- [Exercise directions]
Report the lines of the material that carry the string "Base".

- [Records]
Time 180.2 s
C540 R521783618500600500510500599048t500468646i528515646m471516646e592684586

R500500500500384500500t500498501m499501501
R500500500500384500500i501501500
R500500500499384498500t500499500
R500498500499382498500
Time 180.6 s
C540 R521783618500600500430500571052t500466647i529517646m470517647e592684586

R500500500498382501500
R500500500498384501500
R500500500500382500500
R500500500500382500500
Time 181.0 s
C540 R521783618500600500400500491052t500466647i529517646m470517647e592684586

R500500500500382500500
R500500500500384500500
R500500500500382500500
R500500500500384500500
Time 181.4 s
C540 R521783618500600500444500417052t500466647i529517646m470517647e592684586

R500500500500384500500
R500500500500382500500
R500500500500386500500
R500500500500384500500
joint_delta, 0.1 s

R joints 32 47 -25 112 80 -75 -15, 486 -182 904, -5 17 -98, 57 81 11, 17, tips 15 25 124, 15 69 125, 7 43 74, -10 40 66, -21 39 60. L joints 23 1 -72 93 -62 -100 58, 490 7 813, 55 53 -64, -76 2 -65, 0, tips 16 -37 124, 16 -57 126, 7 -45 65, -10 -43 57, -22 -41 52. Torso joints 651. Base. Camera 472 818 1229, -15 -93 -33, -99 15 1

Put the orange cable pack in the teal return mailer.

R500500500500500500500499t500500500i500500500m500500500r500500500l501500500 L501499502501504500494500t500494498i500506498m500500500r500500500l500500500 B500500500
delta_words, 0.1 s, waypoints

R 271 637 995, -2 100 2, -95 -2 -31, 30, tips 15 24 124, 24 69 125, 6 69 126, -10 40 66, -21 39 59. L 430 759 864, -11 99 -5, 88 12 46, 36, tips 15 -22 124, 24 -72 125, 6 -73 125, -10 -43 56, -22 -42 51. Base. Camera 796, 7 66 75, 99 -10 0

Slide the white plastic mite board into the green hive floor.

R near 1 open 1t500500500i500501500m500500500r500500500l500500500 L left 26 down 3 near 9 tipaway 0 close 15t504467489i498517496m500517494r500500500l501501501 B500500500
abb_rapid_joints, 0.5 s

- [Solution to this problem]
R joints 32 47 -25 112 80 -75 -15, 486 -182 904, -5 17 -98, 57 81 11, 17, tips 15 25 124, 15 69 125, 7 43 74, -10 40 66, -21 39 60. L joints 23 1 -72 93 -62 -100 58, 490 7 813, 55 53 -64, -76 2 -65, 0, tips 16 -37 124, 16 -57 126, 7 -45 65, -10 -43 57, -22 -41 52. Torso joints 651. Base. Camera 472 818 1229, -15 -93 -33, -99 15 1
R 271 637 995, -2 100 2, -95 -2 -31, 30, tips 15 24 124, 24 69 125, 6 69 126, -10 40 66, -21 39 59. L 430 759 864, -11 99 -5, 88 12 46, 36, tips 15 -22 124, 24 -72 125, 6 -73 125, -10 -43 56, -22 -42 51. Base. Camera 796, 7 66 75, 99 -10 0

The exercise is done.